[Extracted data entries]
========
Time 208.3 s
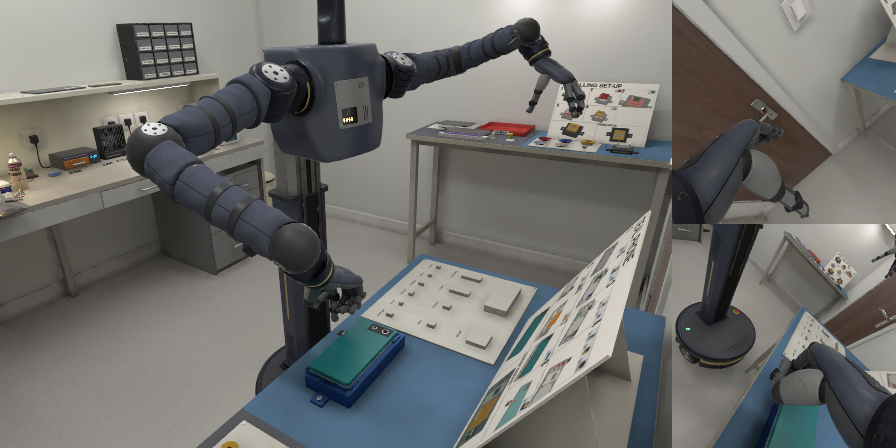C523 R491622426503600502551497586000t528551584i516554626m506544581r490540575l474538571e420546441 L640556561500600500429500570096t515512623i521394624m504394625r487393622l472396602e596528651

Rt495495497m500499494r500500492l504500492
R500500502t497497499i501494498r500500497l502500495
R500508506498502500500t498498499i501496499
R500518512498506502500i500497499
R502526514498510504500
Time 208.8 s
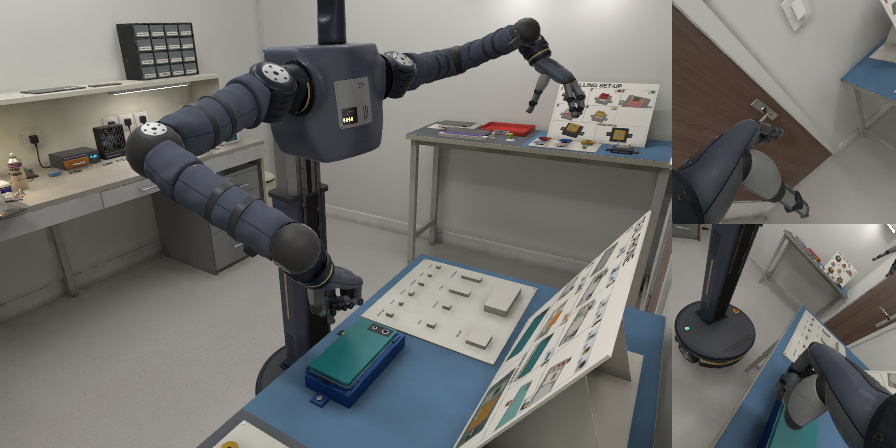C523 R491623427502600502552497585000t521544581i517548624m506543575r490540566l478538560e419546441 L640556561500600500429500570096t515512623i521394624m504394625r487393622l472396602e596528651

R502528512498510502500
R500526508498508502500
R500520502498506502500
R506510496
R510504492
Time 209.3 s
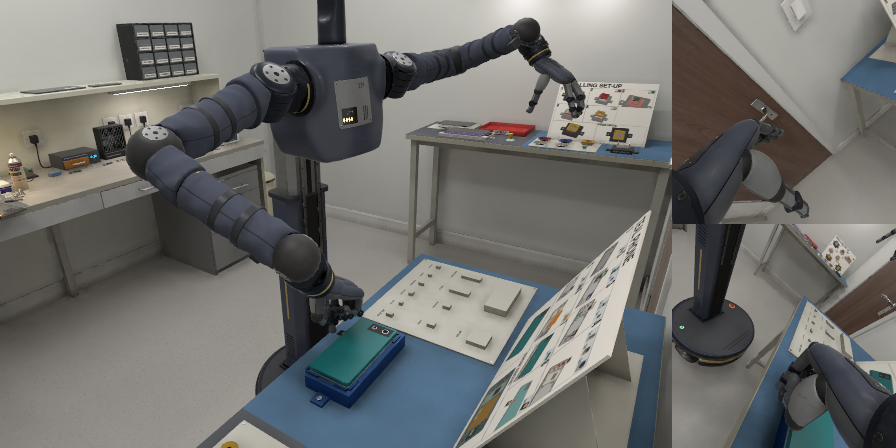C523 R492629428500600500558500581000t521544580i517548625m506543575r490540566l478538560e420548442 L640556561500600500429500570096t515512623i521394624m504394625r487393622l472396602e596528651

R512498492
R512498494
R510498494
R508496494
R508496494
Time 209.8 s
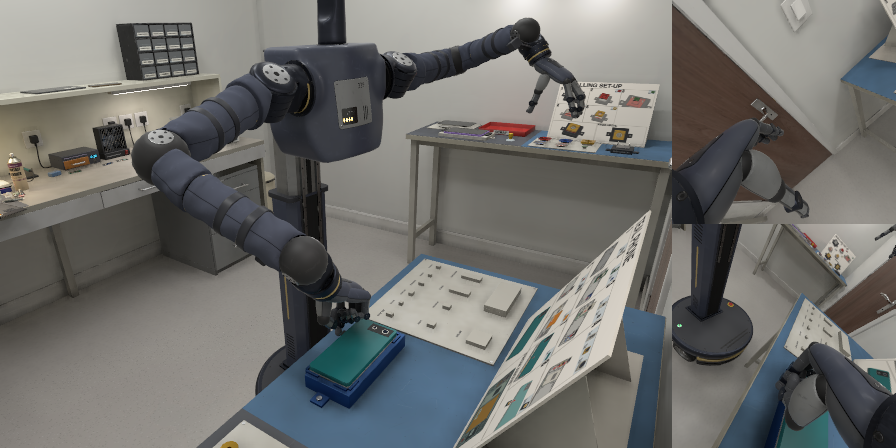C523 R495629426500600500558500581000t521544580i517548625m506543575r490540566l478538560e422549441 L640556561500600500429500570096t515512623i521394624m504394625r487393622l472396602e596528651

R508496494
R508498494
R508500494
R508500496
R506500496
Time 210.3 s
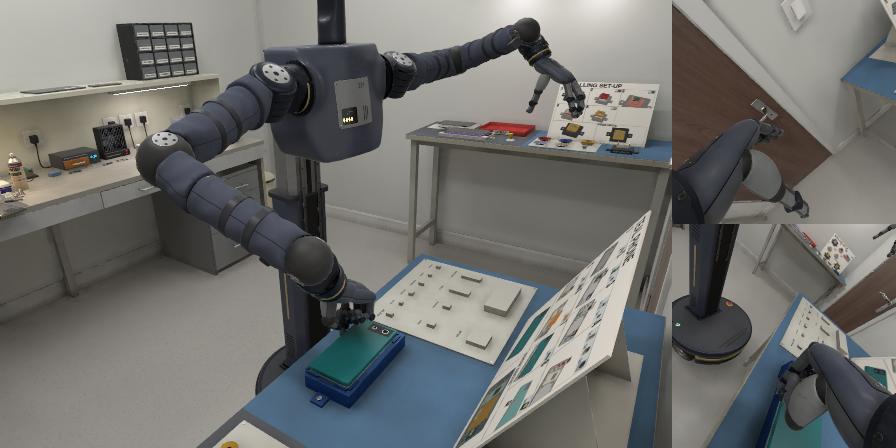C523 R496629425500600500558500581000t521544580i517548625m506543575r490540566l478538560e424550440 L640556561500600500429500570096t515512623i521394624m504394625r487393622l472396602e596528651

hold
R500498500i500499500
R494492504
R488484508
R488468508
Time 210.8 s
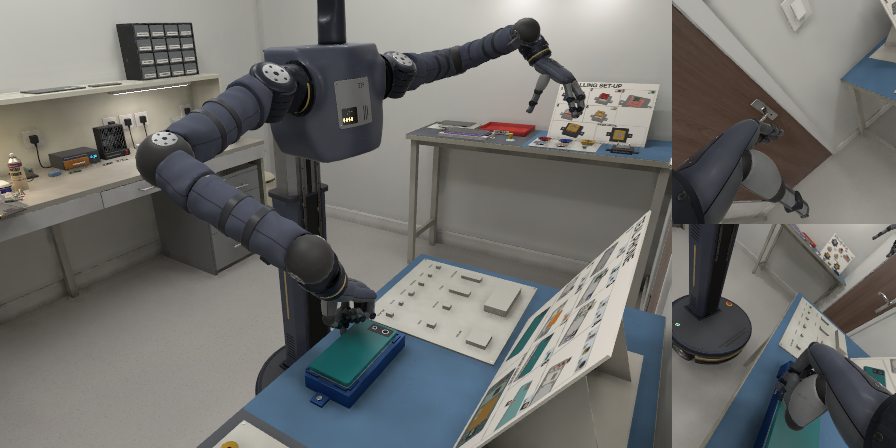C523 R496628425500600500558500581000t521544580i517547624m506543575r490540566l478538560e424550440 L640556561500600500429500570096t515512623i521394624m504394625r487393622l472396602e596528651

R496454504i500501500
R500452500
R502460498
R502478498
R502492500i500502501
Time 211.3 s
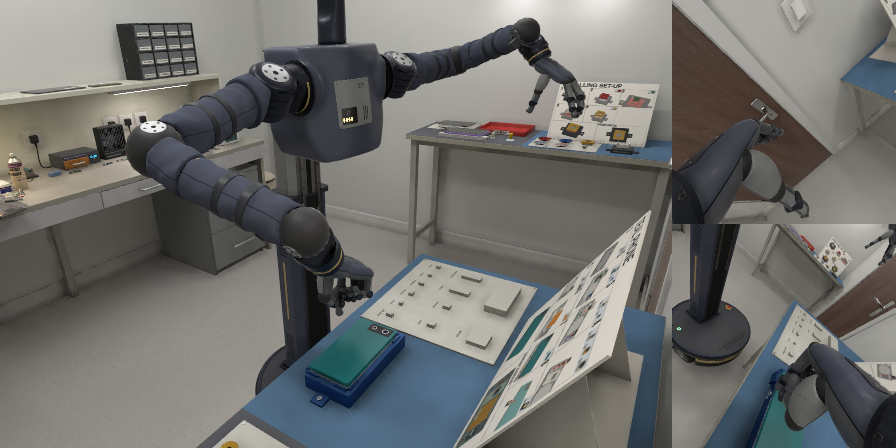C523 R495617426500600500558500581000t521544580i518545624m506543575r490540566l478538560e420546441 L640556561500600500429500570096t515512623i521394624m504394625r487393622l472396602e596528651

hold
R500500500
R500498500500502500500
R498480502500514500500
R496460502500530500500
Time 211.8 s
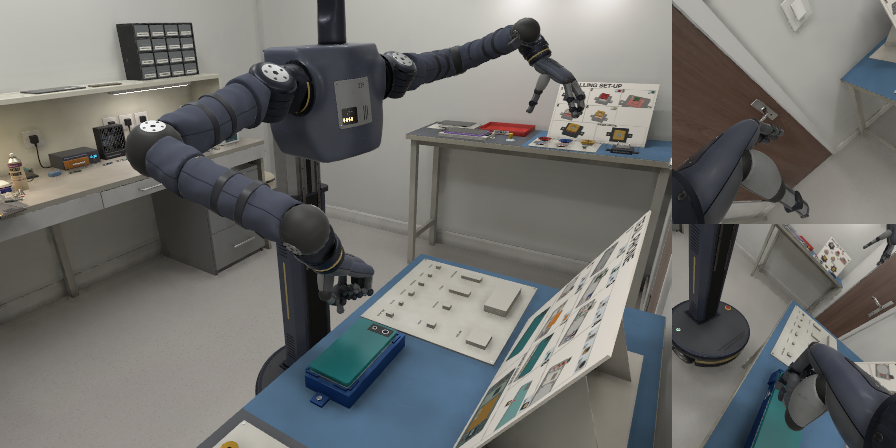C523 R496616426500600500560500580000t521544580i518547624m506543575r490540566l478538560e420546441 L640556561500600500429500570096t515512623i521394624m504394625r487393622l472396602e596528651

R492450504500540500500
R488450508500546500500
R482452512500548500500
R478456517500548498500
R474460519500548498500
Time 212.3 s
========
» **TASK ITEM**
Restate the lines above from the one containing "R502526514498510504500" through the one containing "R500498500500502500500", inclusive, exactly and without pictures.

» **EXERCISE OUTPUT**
R502526514498510504500
Time 208.8 s
C523 R491623427502600502552497585000t521544581i517548624m506543575r490540566l478538560e419546441 L640556561500600500429500570096t515512623i521394624m504394625r487393622l472396602e596528651

R502528512498510502500
R500526508498508502500
R500520502498506502500
R506510496
R510504492
Time 209.3 s
C523 R492629428500600500558500581000t521544580i517548625m506543575r490540566l478538560e420548442 L640556561500600500429500570096t515512623i521394624m504394625r487393622l472396602e596528651

R512498492
R512498494
R510498494
R508496494
R508496494
Time 209.8 s
C523 R495629426500600500558500581000t521544580i517548625m506543575r490540566l478538560e422549441 L640556561500600500429500570096t515512623i521394624m504394625r487393622l472396602e596528651

R508496494
R508498494
R508500494
R508500496
R506500496
Time 210.3 s
C523 R496629425500600500558500581000t521544580i517548625m506543575r490540566l478538560e424550440 L640556561500600500429500570096t515512623i521394624m504394625r487393622l472396602e596528651

hold
R500498500i500499500
R494492504
R488484508
R488468508
Time 210.8 s
C523 R496628425500600500558500581000t521544580i517547624m506543575r490540566l478538560e424550440 L640556561500600500429500570096t515512623i521394624m504394625r487393622l472396602e596528651

R496454504i500501500
R500452500
R502460498
R502478498
R502492500i500502501
Time 211.3 s
C523 R495617426500600500558500581000t521544580i518545624m506543575r490540566l478538560e420546441 L640556561500600500429500570096t515512623i521394624m504394625r487393622l472396602e596528651

hold
R500500500
R500498500500502500500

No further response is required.